Masallarda anlatılır ya hani; taş kalpli cadı, küçük çocuğu gece karanlığında alır götürür, vahşi hayvanların cirit attığı o korkunç ormanın karanlığında bırakıverir, yuvaya dönüş yolunu bulamayıp telef olup gitmesi en olasıdır, O’nu her an koruyup kollayan bir güç olmasa… Tüm benzer masallarda o saf çocuğu, iştahını kabartan lezzetli bir şeyin vaadi ile kandırıp birlikte gitmeye ikna etmiştir yoldan çıkartmaya izinli olan.
İşte o küçük çocuğun macerası, o ışıksız, zifir kara derinde, korku ve çaresizlik içinde başlar. Tüm yolculuğu gün ışığına kavuşmak, akla gelmez tehlikelerden geçip, kah ay ışığını kah güneşin aydınlığını yakalamakla murad olunur. Lakin hep başı önünde, kendinden evvel doğru yolu bulup kurtuluşa ermişlerin ardından gelenler için bıraktığı çakıltaşlarını takipte, gözü kulağı açık, o özlemini duyduğu, ana kucağı, rahmet yuvasına yeniden kavuşmak için sabırla yol almaktır can derdi.
O yuva ki hasretini çektiği, özlemi içini kavuran, ona nefes olan biricik ve yegane aidiyet duyduğu evi. O sevgi kaynağına uyandırılmış olan sonsuz muhabbeti, ona en zor zamanlarında dahi yola devam etme gücünü, en ümitsiz anında ona ihtiyacı olan sabrı verendir. Ancak bu sabır ve muhabbet, ona yol aldırabilir ve evine kavuşturur. O öyle bir yoldur ki, ne öteye, ne beriye sapmadan kişiyi dosdoğru evine götürür.
İşte hayatın masalı böyle bir masaldır. Her birimiz, kendi öz biricikliğimizin yolculuğunda, o muhabbetle ve hasretle, ay ışığının aydınlattığı o parlak çakıltaşlarının izini sürerek, yol boyunca ağaçların dallarında rızkımıza düşen lokmaları toplayarak, kimi zaman kursağımızı sindirip kimi zaman da heybemizde biriktirerek yol almaya gayret ediyoruz.
Bir yolculuk hikayesidir ömür.
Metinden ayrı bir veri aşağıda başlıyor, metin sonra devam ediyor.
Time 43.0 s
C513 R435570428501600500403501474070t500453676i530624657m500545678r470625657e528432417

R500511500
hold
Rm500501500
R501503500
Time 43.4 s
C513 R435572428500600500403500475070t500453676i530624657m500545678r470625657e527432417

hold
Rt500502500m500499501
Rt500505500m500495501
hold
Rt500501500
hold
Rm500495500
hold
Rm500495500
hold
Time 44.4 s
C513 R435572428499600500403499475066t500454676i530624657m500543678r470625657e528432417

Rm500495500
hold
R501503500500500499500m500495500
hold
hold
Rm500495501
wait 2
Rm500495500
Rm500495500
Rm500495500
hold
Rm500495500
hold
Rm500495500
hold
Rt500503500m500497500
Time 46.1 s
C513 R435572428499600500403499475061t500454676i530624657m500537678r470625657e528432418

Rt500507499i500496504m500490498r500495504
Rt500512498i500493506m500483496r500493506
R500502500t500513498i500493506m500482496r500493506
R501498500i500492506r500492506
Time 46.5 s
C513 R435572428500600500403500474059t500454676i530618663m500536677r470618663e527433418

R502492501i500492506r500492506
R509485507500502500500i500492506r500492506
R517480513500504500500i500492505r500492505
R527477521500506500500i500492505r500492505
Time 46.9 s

Çakıltaşlarının izinde…
Heybemizde biriktirdiklerimizle, yolumuzda izini sürdüklerimizle bizden yarına aktarılan, ardımızı kandil misali aydınlatan nice kıymetli ziyneti, emaneti zincirdeki yağmur suyunun toprağa akışı gibi bir halkadan diğerine taşıyan bir akış…
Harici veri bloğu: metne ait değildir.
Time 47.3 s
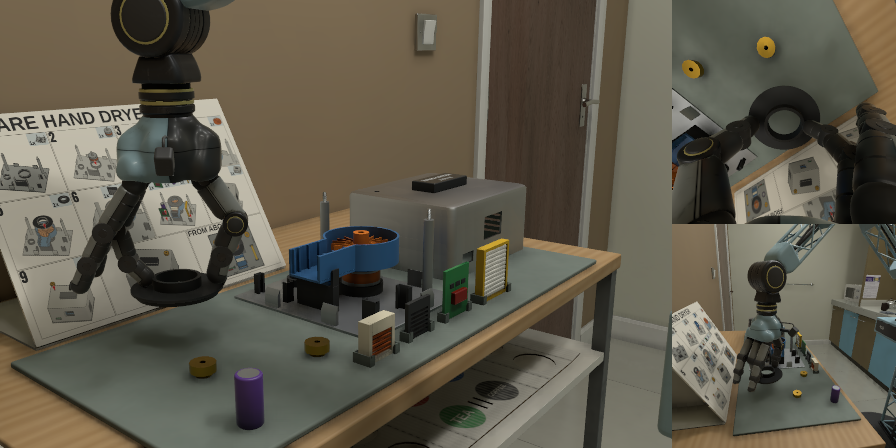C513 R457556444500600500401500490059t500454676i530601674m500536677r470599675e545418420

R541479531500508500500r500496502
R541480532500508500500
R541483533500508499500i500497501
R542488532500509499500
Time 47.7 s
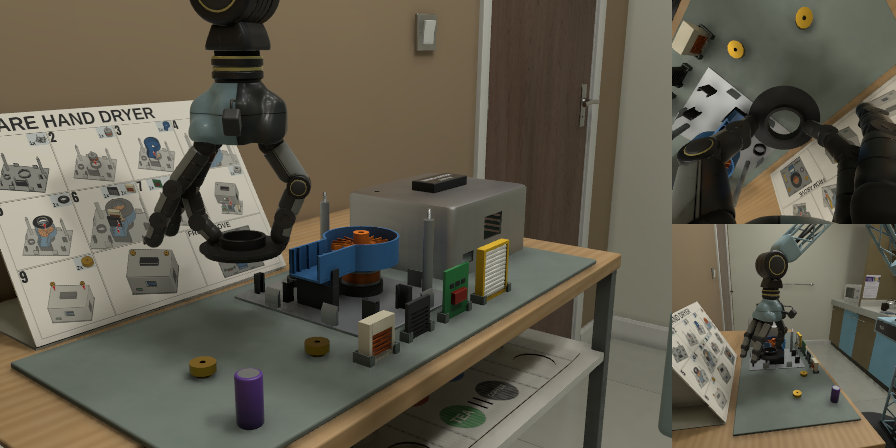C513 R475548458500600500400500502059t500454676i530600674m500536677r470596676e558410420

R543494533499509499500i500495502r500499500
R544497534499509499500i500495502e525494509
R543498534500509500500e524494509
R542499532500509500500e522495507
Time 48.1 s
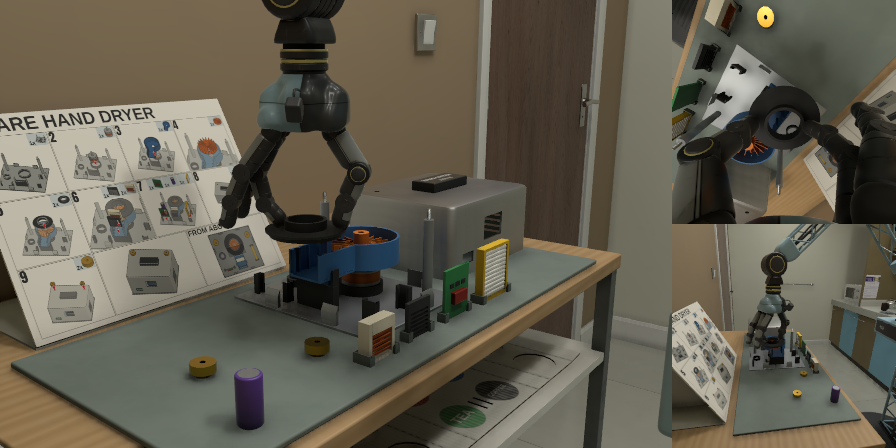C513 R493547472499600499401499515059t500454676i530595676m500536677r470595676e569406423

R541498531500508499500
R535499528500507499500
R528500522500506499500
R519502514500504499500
Hayırlı yolculuklarımız olsun…
Küçükken gittiğim deniz kenarlarından çakıl taşları toplardım. Ama öyle her çakıl taşınıda almazdım ya bembeyaz olacak ya da şeffaf olup içi görünecek. Ya da benim için anlam ifade eden bir şekli olacak. Yazınız bende çok şey ifade etti. Çakıl taşlarını hâlâ çok severim. Eminim sizinkileri de toplayacağım.
Biz de önümüze çıkan, heybemize attığımız çakıl taşlarını seriyoruz tezgaha inşallah, bizden olan bir şey yok. Çok teşekkürler…
Amin. İnşallah içimizdeki çocuğu, kurda kuşa yem etmeden yol alabilmek duasıyla.
Hayırlı yolculuklarımız olsun.🌹
Allah cümlemizi muhafaza eylesin, büyüklerimizi başımızdan eksik etmesin…
Muhabbet ve sabır bize de yol aldırsın inşlh.
Amin, cümlemize… ağzımızdan çıkan kelamın idrakini nasip eylesin rabbim.
çok duru ve insani içten yakalayan bir anlatim olmuş. devamini bekliyoruz.
İnşallah aynı samimiyetle paylaşabileceğimiz nice yazılarda buluşmak niyeti ile, teşekkür ederiz.
açgözlülük edip oturup ağaçları tüketmekten de Allah’a sığınırız.
Ne kadar güzel bir anlatım olmuş, teşekkürler. Sanki ormanda yürüdüm… Bazen de masaldaki çocuk gibi, yol kaybettirircilerin hilesini önceden sezip, dönüş yoluna, evvelden topladığımız muhabbet kokulu çakıl taşlarını kendimiz bırakmamız gerekiyor.
“İşte hayatın masalı böyle bir masaldır..” Aydınlığa doğru iz süren değerli satırları huzurla okudum.